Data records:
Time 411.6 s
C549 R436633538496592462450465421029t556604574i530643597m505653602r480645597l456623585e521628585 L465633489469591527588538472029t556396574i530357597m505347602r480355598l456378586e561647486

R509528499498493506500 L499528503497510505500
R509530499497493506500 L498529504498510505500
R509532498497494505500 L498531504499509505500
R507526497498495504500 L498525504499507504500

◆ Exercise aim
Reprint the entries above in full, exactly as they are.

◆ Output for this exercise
Time 411.6 s
C549 R436633538496592462450465421029t556604574i530643597m505653602r480645597l456623585e521628585 L465633489469591527588538472029t556396574i530357597m505347602r480355598l456378586e561647486

R509528499498493506500 L499528503497510505500
R509530499497493506500 L498529504498510505500
R509532498497494505500 L498531504499509505500
R507526497498495504500 L498525504499507504500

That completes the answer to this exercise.